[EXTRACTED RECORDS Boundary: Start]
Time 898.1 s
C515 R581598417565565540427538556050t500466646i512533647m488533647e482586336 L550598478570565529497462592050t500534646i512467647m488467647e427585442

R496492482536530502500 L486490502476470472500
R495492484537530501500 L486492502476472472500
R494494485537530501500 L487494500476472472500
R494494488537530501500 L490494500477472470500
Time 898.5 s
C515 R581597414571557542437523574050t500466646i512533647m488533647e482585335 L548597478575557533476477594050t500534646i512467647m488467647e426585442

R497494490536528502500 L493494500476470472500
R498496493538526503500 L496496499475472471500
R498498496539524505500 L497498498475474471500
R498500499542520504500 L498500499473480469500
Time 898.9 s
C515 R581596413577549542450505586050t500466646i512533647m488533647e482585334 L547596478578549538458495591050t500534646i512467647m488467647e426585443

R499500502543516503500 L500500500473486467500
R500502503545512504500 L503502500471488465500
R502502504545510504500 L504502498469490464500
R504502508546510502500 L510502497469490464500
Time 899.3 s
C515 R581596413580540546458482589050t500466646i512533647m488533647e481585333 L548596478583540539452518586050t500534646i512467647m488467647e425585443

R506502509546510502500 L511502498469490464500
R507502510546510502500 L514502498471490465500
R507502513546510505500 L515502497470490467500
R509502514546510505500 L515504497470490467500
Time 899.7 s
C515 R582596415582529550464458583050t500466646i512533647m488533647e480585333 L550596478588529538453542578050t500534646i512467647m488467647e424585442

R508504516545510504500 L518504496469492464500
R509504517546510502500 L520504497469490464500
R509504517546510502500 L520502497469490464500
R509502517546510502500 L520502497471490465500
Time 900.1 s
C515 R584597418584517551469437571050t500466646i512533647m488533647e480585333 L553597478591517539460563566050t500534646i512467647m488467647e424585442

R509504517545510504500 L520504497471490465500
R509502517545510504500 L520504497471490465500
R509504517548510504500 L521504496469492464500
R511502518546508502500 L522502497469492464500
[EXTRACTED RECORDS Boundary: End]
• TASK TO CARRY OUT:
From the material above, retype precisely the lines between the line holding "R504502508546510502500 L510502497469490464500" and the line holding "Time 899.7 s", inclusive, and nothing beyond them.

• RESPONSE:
R504502508546510502500 L510502497469490464500
Time 899.3 s
C515 R581596413580540546458482589050t500466646i512533647m488533647e481585333 L548596478583540539452518586050t500534646i512467647m488467647e425585443

R506502509546510502500 L511502498469490464500
R507502510546510502500 L514502498471490465500
R507502513546510505500 L515502497470490467500
R509502514546510505500 L515504497470490467500
Time 899.7 s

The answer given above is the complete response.